I'd find it fascinating to see a breakdown of the languages used to write the applications which are running on these beasties. High Performance Computing has rather different needs from a language than programs that are, say, focused on interaction with a user, or database access. I expect that languages which sit well with infrastructures such as MPI and Open MP would be well-favoured, and I wouldn't be surprised to find that FORTRAN puts in a respectable showing.
And before I'm bombarded with comments pointing out how ancient FORTRAN is, it's worth remembering that FORTRAN is still an evolving language; the last updade came out in 1997/98, and the new FORTRAN 200x should be arriving within the next year or so. In my experience of a number of languages, I've found that FORTRAN still continues to excel at numerical efficiency and portability, and I hope these selling points continue to be a feature of the new standard. Of course, I wouldn't want to write a compiler in FORTRAN, but for stuff like computational fluid dynamics, it still rocks; and those aspects of FORTRAN 77 which made it awkward (such as lack of dynamic array allocation) are fortunately a thing of the distant past.
Tubal-Cain smokes the white owl.
If you don't have any idea of why FLOPs aren't meaningless, then you haven't ever run a program/problem/simulation on these machines able to put the numbers into context for you.
I spent 4 years running dynamic finite element analysis simulations on alot of the kinds of these parallel monsters, and when FLOPs indicate numbers that reflect quite well the length of time it would take for a run to finish, you realize that benchmarks ARE useful, in the right context.
I need a sticker for my PC case that says "My OTHER computer is the Earth Simulator".
Once I've got that I'll be beating the girls off with a stick.
As apposed to my current "beating off" activities.
http://jesus.everdense.com/
Pink is the largest LinuxBIOS cluster in the world to date. The only moving parts in each node are cooling fans. This translates into a small savings on hardware, but more importantly means the nodes are by design more reliable thanks to fewer moving parts. Each node is powered by two 2.4GHz Xeon processors with four gigs of RAM and Myrinet 2000 interconnects.
The raw hardware power, while impressive, isn't what makes this cluster unique. The kicker is in the software, more specifically Clustermatic 3 featuring LinuxBIOS. Stuff happens and nodes fail, but thanks to LinuxBIOS they can be back up in a matter of seconds, not minutes.

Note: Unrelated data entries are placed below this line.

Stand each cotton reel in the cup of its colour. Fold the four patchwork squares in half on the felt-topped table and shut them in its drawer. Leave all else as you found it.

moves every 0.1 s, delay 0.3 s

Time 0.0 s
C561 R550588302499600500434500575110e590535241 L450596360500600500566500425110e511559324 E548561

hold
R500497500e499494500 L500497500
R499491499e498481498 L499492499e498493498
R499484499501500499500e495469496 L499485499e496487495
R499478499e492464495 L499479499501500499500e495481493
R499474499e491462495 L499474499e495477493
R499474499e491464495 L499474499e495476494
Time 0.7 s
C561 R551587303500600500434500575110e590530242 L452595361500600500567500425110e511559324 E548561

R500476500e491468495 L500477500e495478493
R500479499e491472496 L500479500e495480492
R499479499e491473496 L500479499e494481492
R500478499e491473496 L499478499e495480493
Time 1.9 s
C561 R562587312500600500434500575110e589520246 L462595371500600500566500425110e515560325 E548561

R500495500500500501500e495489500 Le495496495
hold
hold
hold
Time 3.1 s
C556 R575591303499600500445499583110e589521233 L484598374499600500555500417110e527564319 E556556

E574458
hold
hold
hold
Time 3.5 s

Additional tools for the frontend node from Linux Networx makes updating nodes super-easy. You can flash each node's BIOS with a single command all in a matter of seconds. BProc allows you to run basic shell commands on any node without even installing a distribution on those nodes. w00t!
What we see here is a big shift away from expensive hardware and proprietary software. The software powering this cluster is 100% GPL, so users save a fortune in software licensing costs alone. And while these P4 nodes in particular aren't exactly cheap, they provide pretty darn good power and are far less expensive than Alpha servers. Also, using the x86 architecture means that consumer boards are not far behind in clustering. In fact, you can check out the LinuxBIOS homepage and see some pretty cheap boards that are supported already. So if you have some spare cash lying around and a couple weekends to kill, you can pick up a cheap board + cpu + memory combo and set it up as a slave node for your desktop machine with the same software these guys use to power this huge cluster.
It's called hardware acceleration.
Or perhaps it's the rate at which computers need to speed up constantly in order to run Office.
Escher was the first MC and Giger invented the HR department.